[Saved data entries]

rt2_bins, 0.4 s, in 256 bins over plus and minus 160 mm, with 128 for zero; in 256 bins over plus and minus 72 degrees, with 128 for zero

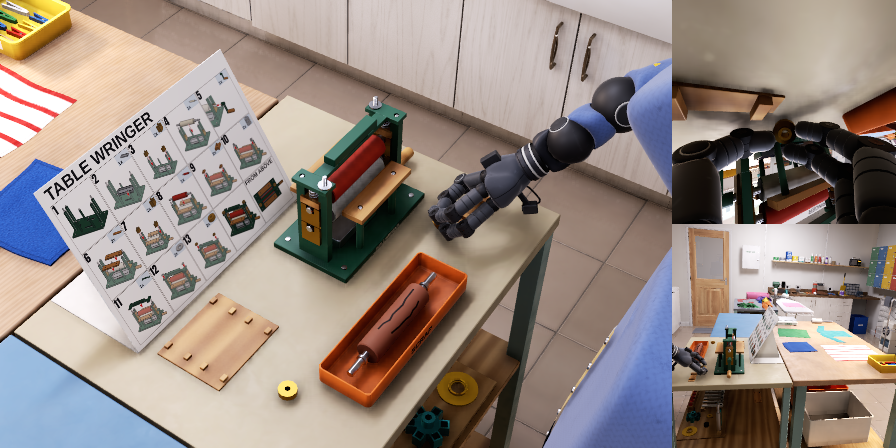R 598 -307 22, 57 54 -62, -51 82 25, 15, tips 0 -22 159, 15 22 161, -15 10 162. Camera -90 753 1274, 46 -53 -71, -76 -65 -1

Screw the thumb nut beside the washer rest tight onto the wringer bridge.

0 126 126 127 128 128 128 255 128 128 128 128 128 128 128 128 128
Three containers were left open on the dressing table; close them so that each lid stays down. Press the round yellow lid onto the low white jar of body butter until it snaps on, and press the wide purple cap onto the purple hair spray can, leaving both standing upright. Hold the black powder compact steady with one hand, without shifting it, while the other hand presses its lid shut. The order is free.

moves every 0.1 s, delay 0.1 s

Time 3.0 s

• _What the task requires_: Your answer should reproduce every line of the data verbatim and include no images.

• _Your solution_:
rt2_bins, 0.4 s, in 256 bins over plus and minus 160 mm, with 128 for zero; in 256 bins over plus and minus 72 degrees, with 128 for zero

R 598 -307 22, 57 54 -62, -51 82 25, 15, tips 0 -22 159, 15 22 161, -15 10 162. Camera -90 753 1274, 46 -53 -71, -76 -65 -1

Screw the thumb nut beside the washer rest tight onto the wringer bridge.

0 126 126 127 128 128 128 255 128 128 128 128 128 128 128 128 128
Three containers were left open on the dressing table; close them so that each lid stays down. Press the round yellow lid onto the low white jar of body butter until it snaps on, and press the wide purple cap onto the purple hair spray can, leaving both standing upright. Hold the black powder compact steady with one hand, without shifting it, while the other hand presses its lid shut. The order is free.

moves every 0.1 s, delay 0.1 s

Time 3.0 s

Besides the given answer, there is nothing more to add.